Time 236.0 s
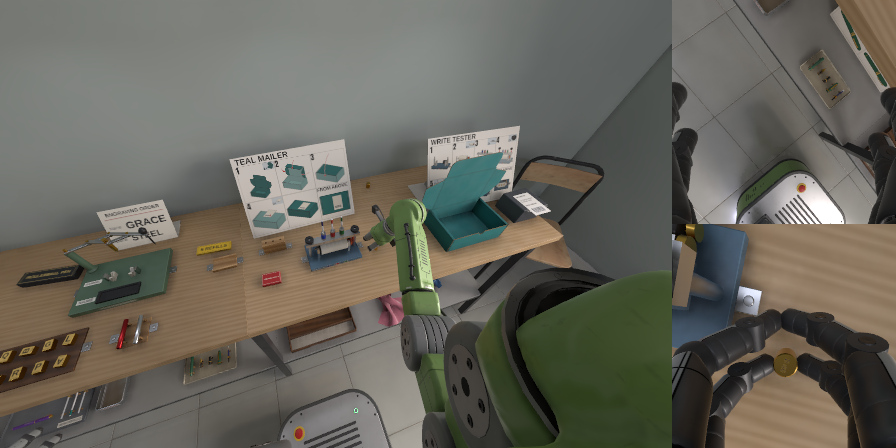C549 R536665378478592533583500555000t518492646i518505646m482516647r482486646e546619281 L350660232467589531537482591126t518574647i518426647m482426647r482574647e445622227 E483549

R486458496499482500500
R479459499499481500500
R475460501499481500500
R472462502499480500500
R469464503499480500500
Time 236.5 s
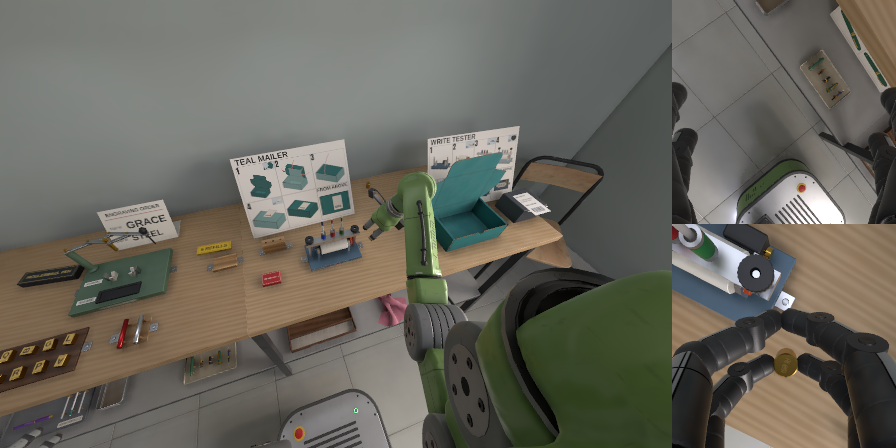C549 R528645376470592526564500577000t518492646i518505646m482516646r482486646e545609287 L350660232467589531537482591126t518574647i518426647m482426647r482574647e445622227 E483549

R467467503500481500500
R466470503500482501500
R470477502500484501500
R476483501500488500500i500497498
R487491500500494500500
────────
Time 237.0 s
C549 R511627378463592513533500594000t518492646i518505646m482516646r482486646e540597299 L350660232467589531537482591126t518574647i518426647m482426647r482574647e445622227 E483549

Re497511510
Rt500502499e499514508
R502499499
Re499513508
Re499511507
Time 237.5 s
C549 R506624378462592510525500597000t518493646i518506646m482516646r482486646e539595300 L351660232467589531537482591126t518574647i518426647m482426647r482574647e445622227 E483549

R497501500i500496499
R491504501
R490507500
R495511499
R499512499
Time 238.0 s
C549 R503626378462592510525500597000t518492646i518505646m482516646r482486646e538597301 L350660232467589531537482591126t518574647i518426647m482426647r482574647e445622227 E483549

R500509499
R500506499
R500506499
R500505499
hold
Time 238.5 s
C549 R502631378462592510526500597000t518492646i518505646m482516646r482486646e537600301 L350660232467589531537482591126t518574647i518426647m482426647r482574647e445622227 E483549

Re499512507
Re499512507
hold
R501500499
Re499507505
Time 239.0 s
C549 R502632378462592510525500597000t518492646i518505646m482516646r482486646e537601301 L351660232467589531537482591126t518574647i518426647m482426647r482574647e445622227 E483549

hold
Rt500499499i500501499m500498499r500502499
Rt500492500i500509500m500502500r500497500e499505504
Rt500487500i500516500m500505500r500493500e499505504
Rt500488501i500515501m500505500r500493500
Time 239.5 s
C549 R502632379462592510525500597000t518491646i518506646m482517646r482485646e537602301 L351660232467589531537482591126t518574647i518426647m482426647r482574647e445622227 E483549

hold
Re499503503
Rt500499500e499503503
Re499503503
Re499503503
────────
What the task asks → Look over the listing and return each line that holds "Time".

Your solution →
Time 236.0 s
Time 236.5 s
Time 237.0 s
Time 237.5 s
Time 238.0 s
Time 238.5 s
Time 239.0 s
Time 239.5 s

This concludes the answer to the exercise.